Hotfix for log4j 1.2.7 security vulnerability (CVE-2019-17571)

[dongjinleekr]

Hello. Kafka is still using log4j 1.2.7, in turn with its security vulnerability. I have been working on this problem and recently started to provide a preview patch and custom distribution for Apache Kafka 2.7.0.

Some Kafka users consulted me that if they can use this preview with strimzi kafka operator. It seems like it is using some docker image, but I can't guess how to provide a custom docker image for it. Could anyone guide me?

As a note, here is a examplar custom docker image of it (dongjinleekr/kafka:2.13-2.7.0-log4j2-0) compatible with wurstmeister/kafka-docker. I hope there is any way to provide similar one.

[scholzj]

Strimzi does not work with any Kafka container image. It has its own images which are not the same as lets say Confluent platform or Wurstmeister. The general way how to use a custom Kafka build would be to change the URL and checksum in this file to point to your distribution and build the whole Strimzi project.

That said, I'm not sure how well it would or would not work. The operator has built in logic around logging configuration which expects Log4j 1 right now and I have no idea how well it would or would not work if your version has now Log4j2. Maybe @sknot-rh would know? He did most of the work around logging.

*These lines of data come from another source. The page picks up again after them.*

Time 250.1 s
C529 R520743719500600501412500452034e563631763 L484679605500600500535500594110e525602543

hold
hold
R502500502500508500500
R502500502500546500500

PS: We are definitely following the progress around Log4j 2 ... thanks for working on it.

[scholzj]

Actually probably easier way to do the custom image would be to just use the Strimzi image as base image and overwrite the Kafka dirs (probably just the bin, config and libs directories).

[sknot-rh]

Yeah, I think some changes on the Strizmi side would be needed. The question is whether the API for changing logging levels in the Kafka stays the same. If so, we just need to adjust the format of loggers to be parsed in Strimzi.

[dongjinleekr]

Since this preview is backward-compatible, it perfectly works with log4j configuration unless it uses a feature removed in log4j2. log4j2 mode is activated only if the user specifies KAFKA_LOG4J_OPTS environment variable to "-Dlog4j.configurationFile=file:{kafka.home}/bin/../config/log4j2.properties"

Of course, there may be unexpected consequences, and this preview aims to prepare the update and detect implicit bugs beforehand.

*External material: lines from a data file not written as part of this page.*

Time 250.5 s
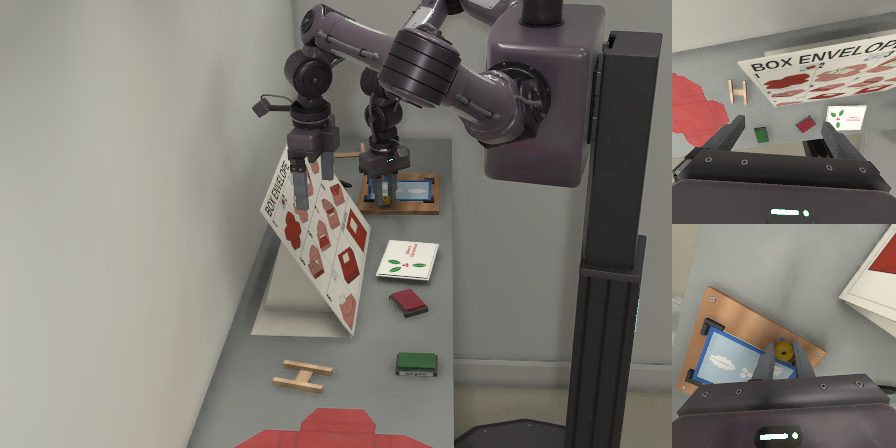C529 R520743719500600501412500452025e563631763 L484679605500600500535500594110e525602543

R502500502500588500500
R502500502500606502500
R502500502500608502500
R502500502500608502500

It seems like activating this preview build is available by only changing the download URL and md5 checksum. Although I am preparing the 2.6.0 patch and preview guide now, here is the download link and md5 checksum for who needs this feature right now. Thanks for the answer, and praise the Strimzi team! 😄

• Preview build: 2.7.0+log4j2
• md5 checksum: f9ee67109f2da3fc08478da64a0970a0b7324497

[scholzj]

With which version you want to use it? I assume with latest stable release (0.21.1) - I can build it and share it somewhere in some Docker registry if needed.

[dongjinleekr]

Sorry for the late reply. I also expect that the latest stable release (0.21.1) would be good. If you build a preview docker image, it would be a great help. (I created a guide to the preview - I will update the strimzi-kafka-operator section as soon as the preview image is released.)

Add to this, I succesfully generated a custom build of 2.6.1. It would be help! 😄

• Preview build: 2.6.1+log4j2
• sha1 checksum: 148a8f116a5e1115650075218e4cdc4ca2d6a3d1

[scholzj]

Ok, I build container image quay.io/scholzj/kafka:log4j2-kafka-2.7.0 => it is to be used with Strimzi 0.21.1 and has your patched 2.7.0 release. I did not run any tests with it or anything, but it is available.

After we release 0.22 I will try to do the same for it with both 2.7 and 2.6.1 and do some more testing.

[dongjinleekr]

Great! I will try your operator and update the guide. Thank you again!! 🙇🙇🙇

[dongjinleekr]

Here is the guide: https://home.apache.org/~dongjin/post/apache-kafka-log4j2-support/

[dongjinleekr]

Long time no see.

Previews & custom patches for [2.6.1, 2.8.0] have been released. (3.0.0 based preview will be released as soon as the official 3.0.0 is released.) Please refer here to download them.